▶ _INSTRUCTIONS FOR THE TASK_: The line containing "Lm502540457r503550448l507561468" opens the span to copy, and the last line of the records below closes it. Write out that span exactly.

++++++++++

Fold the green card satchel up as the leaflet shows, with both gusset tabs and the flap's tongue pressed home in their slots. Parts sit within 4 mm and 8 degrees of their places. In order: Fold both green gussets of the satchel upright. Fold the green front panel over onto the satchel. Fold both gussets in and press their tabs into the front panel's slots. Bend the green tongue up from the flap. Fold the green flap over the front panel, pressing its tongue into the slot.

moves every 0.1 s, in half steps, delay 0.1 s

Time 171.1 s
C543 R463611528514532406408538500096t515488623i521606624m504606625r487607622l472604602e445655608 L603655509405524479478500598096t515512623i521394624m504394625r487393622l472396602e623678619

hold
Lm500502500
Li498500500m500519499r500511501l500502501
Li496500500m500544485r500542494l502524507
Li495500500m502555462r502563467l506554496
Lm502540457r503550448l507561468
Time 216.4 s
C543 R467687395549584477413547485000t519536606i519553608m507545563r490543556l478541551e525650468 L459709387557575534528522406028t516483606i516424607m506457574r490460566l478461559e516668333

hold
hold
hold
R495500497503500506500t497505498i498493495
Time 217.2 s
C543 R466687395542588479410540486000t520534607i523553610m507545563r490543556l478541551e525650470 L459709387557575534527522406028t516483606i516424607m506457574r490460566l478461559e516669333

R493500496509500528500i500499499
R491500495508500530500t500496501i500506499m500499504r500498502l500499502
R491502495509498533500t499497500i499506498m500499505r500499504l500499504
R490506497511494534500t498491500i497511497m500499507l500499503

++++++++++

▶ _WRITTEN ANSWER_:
Lm502540457r503550448l507561468
Time 216.4 s
C543 R467687395549584477413547485000t519536606i519553608m507545563r490543556l478541551e525650468 L459709387557575534528522406028t516483606i516424607m506457574r490460566l478461559e516668333

hold
hold
hold
R495500497503500506500t497505498i498493495
Time 217.2 s
C543 R466687395542588479410540486000t520534607i523553610m507545563r490543556l478541551e525650470 L459709387557575534527522406028t516483606i516424607m506457574r490460566l478461559e516669333

R493500496509500528500i500499499
R491500495508500530500t500496501i500506499m500499504r500498502l500499502
R491502495509498533500t499497500i499506498m500499505r500499504l500499504
R490506497511494534500t498491500i497511497m500499507l500499503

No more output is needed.